I think the modification of the top-level column is different from the
modification of the nested field, and we don't need to introduce a base
class. BTW, the RexFieldAccess is also not the parent class of the
RexInputRef in Calcite.

> ModifyColumn VS fine-grained Change

The syntax in Flink also supports modifying the physical column to a
metadata column, metadata column definition, etc. The main problem here is
we need to expose what kind of changes happen when modifying the metadata
column, modifying the computed column, and changing the column kind.
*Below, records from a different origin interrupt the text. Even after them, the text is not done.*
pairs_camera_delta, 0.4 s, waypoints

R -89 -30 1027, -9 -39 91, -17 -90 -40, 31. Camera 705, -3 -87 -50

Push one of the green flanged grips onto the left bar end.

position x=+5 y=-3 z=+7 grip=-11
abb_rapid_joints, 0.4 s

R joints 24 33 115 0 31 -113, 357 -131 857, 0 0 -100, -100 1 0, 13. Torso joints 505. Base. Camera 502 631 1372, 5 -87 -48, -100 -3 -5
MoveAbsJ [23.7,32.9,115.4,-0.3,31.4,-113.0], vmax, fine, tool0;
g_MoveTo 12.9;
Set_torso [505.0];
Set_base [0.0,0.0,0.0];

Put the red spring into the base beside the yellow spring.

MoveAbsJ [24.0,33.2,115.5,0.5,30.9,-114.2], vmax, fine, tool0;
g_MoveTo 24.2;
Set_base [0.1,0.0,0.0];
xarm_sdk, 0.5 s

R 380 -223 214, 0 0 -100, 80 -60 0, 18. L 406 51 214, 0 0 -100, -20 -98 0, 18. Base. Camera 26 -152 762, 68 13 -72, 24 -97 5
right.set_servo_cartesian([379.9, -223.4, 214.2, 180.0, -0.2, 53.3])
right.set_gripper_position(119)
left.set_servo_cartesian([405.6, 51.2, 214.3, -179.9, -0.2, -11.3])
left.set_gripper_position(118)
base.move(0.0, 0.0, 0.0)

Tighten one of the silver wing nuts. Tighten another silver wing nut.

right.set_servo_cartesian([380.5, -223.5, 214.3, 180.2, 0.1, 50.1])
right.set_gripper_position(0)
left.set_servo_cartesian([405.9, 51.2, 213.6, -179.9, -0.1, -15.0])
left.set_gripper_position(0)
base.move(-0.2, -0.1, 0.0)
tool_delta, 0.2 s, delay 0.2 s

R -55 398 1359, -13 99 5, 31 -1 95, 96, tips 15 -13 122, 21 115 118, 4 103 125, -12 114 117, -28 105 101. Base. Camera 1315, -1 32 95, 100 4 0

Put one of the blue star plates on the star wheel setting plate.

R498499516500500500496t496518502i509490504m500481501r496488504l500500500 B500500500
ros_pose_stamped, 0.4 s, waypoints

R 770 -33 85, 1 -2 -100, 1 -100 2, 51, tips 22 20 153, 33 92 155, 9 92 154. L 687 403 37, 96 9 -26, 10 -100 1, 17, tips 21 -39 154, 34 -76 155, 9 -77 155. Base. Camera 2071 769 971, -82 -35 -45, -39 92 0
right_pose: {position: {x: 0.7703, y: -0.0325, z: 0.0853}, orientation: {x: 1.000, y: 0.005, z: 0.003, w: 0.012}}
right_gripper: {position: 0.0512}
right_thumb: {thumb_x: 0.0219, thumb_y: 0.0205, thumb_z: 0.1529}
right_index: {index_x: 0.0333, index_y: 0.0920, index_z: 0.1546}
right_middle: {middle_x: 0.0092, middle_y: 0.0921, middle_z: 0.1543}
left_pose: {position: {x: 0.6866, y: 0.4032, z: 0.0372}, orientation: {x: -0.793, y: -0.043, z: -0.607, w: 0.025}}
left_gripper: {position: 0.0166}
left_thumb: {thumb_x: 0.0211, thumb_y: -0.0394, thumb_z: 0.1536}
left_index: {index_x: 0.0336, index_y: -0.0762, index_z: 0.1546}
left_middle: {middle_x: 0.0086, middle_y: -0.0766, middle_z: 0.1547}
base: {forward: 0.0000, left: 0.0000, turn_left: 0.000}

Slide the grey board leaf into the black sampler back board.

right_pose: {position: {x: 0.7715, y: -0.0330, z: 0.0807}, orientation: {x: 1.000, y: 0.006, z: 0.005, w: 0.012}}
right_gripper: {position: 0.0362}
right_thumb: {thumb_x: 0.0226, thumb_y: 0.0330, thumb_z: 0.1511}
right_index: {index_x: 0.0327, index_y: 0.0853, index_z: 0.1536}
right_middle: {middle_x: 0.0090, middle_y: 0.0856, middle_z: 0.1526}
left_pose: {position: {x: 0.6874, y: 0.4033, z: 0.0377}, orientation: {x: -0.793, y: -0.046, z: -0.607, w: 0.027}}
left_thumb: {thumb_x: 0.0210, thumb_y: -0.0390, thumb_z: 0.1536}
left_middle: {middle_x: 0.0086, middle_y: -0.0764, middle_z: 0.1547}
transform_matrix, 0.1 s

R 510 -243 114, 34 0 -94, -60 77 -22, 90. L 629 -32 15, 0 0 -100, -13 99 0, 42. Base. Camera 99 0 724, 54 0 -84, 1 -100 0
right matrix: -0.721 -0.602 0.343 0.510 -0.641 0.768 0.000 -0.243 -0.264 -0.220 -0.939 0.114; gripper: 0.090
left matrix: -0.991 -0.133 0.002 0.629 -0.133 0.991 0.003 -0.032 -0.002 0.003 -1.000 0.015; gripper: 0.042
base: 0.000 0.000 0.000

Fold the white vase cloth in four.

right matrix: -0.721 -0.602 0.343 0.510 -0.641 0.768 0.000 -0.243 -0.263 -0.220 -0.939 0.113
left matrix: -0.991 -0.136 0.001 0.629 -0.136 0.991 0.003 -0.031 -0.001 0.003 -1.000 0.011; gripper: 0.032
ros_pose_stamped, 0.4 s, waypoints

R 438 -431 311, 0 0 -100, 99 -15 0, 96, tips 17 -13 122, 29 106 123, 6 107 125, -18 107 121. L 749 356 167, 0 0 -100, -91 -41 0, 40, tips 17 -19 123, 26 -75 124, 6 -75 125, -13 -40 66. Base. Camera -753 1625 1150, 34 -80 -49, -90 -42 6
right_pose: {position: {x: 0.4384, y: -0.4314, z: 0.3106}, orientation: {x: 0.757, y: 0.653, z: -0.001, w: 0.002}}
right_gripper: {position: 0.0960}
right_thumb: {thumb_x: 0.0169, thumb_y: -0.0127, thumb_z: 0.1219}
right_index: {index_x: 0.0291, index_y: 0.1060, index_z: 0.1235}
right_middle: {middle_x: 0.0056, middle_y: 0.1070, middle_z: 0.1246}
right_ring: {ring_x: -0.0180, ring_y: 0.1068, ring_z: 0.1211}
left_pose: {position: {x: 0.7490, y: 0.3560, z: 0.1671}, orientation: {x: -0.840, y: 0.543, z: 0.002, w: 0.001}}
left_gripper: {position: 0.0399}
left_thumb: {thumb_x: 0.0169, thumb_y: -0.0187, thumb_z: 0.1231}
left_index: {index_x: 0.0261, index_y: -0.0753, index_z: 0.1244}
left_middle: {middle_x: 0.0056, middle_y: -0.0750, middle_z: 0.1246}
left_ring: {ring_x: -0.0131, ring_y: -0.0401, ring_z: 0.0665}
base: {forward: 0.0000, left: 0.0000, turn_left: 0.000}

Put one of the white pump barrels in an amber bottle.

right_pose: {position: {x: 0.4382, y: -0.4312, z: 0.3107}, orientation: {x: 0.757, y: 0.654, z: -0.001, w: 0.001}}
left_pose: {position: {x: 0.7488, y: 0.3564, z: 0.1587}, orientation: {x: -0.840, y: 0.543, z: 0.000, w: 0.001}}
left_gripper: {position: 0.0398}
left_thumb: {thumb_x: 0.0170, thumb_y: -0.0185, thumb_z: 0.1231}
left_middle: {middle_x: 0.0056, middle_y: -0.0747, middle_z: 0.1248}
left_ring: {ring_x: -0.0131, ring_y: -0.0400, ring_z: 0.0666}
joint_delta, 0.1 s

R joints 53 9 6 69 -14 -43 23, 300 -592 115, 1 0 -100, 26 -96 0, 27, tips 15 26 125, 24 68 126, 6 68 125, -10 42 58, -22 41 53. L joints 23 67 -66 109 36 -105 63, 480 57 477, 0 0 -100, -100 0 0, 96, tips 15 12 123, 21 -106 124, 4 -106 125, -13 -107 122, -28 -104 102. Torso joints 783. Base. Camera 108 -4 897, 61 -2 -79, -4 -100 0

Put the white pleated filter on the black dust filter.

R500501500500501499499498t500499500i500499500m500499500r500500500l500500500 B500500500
With
these possibilities, it may include:

base: ModifyColumnComment, MoidfyColumnPosition;
physical column: ModifyPhysicalColumnDataType,
ModifyPhysicalColumnNullability;
metadata column: ModifyMetadataColumnMetadataKey,
ModifyMetadataColumnVirtual, ModifyMetdataColumnDataType;
computed column: ModifyComputedColumnExpression
column type change: ModifyPhysicalColumnToMetadataColumn,
ModifyPhysicalColumnToComputedColumn, ModifyComputedColumnToPhysicalColumn,
ModifyComputedColumnToMetadataColumn,
ModifyMetadataColumnToPhysicalColumn, ModifyMetadataColumnToComputedColumn.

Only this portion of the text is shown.